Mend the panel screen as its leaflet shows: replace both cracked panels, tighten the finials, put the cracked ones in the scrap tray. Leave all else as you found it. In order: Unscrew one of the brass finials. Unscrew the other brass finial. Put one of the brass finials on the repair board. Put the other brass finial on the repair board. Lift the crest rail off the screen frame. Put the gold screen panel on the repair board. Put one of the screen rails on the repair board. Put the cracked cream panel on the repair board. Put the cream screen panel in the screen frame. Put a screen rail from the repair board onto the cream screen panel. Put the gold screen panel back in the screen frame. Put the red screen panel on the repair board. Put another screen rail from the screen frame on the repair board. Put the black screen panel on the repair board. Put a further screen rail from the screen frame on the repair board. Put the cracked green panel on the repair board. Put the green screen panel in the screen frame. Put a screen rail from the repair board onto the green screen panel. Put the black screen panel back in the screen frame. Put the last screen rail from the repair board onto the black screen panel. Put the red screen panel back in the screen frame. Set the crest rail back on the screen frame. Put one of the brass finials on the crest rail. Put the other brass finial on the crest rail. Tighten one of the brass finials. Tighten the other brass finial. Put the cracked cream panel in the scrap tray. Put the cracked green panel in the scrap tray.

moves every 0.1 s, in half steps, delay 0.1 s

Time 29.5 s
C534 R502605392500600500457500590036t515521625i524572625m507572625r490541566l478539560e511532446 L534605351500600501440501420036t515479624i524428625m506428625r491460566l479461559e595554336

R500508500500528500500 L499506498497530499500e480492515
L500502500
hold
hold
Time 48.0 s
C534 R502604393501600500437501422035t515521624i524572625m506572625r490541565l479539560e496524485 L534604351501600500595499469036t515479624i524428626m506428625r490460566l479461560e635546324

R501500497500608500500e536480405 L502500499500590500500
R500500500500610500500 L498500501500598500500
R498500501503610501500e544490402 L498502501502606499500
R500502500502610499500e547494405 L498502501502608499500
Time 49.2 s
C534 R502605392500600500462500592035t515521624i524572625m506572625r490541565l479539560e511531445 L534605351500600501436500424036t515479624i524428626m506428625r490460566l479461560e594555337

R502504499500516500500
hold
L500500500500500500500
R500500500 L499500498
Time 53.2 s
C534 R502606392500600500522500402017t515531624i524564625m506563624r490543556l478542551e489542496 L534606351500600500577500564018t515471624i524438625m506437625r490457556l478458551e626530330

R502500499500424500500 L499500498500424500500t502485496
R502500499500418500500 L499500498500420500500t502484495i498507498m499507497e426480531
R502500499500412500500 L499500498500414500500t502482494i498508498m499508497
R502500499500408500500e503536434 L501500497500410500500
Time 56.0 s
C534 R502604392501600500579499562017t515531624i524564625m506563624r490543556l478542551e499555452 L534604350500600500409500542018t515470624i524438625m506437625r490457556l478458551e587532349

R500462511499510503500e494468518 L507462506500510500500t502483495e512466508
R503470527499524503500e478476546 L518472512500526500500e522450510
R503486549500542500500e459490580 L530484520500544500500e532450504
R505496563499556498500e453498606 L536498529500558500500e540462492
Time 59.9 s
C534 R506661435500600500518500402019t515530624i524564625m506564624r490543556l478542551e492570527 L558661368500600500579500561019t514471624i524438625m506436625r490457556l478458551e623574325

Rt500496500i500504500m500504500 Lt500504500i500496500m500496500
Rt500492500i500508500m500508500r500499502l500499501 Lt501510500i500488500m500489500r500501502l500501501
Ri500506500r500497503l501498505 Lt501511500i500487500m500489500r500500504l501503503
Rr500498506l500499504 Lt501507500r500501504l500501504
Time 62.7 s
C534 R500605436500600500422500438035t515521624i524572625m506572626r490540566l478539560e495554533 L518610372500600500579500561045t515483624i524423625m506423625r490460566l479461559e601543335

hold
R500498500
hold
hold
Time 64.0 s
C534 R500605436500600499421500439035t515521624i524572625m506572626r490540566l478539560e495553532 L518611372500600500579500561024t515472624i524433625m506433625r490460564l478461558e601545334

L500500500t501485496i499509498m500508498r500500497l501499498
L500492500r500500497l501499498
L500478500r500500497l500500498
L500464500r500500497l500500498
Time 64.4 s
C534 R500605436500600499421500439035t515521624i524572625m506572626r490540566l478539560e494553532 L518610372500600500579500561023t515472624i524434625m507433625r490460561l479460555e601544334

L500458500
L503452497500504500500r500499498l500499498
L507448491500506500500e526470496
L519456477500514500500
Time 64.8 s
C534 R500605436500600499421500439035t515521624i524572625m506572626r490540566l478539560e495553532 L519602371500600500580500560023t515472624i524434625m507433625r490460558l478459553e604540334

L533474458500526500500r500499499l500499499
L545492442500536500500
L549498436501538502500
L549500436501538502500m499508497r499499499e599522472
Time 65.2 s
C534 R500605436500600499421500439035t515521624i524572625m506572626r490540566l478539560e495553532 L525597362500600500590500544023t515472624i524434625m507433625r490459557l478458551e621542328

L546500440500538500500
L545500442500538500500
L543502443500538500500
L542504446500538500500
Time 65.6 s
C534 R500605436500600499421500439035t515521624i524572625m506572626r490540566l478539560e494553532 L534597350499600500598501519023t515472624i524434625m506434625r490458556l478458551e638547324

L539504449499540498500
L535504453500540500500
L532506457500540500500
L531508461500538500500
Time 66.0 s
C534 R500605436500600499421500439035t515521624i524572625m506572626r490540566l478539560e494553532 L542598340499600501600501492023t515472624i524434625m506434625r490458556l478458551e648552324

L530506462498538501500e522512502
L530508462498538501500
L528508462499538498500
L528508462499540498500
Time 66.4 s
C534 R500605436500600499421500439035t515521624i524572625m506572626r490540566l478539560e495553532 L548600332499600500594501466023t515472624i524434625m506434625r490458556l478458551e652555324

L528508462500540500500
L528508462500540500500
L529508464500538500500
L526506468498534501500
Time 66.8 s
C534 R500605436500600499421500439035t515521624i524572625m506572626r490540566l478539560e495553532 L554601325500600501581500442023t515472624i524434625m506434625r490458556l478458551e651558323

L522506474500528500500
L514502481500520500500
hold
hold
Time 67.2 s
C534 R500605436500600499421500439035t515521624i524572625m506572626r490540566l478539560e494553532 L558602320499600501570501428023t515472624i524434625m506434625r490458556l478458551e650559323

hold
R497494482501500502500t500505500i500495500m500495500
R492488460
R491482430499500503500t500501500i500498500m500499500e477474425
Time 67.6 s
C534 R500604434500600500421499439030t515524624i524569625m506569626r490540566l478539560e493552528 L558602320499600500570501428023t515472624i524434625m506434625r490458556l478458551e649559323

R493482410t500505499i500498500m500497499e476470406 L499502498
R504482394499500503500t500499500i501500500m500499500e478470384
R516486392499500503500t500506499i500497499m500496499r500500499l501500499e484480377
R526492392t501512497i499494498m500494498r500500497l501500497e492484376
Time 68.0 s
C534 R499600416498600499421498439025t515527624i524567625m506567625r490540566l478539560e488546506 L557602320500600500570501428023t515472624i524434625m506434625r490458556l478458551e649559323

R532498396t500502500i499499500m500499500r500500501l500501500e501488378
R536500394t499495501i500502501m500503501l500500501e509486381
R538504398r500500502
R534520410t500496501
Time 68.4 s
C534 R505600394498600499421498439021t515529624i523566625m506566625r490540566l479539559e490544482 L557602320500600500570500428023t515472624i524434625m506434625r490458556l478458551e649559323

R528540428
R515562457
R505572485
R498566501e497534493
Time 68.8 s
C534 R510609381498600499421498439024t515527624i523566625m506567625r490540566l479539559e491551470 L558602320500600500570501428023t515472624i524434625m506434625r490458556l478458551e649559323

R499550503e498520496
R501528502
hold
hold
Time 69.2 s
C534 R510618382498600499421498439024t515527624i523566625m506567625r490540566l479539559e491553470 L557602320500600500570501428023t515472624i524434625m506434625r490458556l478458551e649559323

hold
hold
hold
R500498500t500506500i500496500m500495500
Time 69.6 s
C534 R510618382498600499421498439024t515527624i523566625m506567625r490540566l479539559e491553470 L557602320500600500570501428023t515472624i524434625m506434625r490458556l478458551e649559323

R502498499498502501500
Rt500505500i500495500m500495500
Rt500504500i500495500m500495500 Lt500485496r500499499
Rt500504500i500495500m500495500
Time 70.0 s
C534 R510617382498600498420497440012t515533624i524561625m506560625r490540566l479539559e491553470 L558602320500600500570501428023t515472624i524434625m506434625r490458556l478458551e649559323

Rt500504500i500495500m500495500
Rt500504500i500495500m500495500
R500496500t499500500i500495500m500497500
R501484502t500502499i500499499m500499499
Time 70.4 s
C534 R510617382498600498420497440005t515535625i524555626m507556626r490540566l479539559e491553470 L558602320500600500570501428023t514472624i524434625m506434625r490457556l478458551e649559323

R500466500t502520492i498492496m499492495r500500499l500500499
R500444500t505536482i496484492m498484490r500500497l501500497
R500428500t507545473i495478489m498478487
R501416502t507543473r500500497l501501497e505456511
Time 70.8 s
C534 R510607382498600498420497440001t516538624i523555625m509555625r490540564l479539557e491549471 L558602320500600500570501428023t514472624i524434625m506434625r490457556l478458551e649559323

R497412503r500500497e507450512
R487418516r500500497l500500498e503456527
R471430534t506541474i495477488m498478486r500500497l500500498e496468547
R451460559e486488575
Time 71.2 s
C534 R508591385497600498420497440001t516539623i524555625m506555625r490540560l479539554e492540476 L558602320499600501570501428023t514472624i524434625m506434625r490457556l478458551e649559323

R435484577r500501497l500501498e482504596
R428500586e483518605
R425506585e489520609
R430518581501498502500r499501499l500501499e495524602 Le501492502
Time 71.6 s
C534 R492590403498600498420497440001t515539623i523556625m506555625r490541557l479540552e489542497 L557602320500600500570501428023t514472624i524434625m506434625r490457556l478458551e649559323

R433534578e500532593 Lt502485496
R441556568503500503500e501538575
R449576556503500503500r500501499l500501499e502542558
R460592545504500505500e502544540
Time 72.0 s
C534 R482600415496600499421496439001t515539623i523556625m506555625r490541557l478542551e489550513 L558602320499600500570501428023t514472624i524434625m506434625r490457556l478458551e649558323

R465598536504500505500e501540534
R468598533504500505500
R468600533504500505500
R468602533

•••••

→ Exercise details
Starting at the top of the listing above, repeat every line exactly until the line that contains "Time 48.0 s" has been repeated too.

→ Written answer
Mend the panel screen as its leaflet shows: replace both cracked panels, tighten the finials, put the cracked ones in the scrap tray. Leave all else as you found it. In order: Unscrew one of the brass finials. Unscrew the other brass finial. Put one of the brass finials on the repair board. Put the other brass finial on the repair board. Lift the crest rail off the screen frame. Put the gold screen panel on the repair board. Put one of the screen rails on the repair board. Put the cracked cream panel on the repair board. Put the cream screen panel in the screen frame. Put a screen rail from the repair board onto the cream screen panel. Put the gold screen panel back in the screen frame. Put the red screen panel on the repair board. Put another screen rail from the screen frame on the repair board. Put the black screen panel on the repair board. Put a further screen rail from the screen frame on the repair board. Put the cracked green panel on the repair board. Put the green screen panel in the screen frame. Put a screen rail from the repair board onto the green screen panel. Put the black screen panel back in the screen frame. Put the last screen rail from the repair board onto the black screen panel. Put the red screen panel back in the screen frame. Set the crest rail back on the screen frame. Put one of the brass finials on the crest rail. Put the other brass finial on the crest rail. Tighten one of the brass finials. Tighten the other brass finial. Put the cracked cream panel in the scrap tray. Put the cracked green panel in the scrap tray.

moves every 0.1 s, in half steps, delay 0.1 s

Time 29.5 s
C534 R502605392500600500457500590036t515521625i524572625m507572625r490541566l478539560e511532446 L534605351500600501440501420036t515479624i524428625m506428625r491460566l479461559e595554336

R500508500500528500500 L499506498497530499500e480492515
L500502500
hold
hold
Time 48.0 s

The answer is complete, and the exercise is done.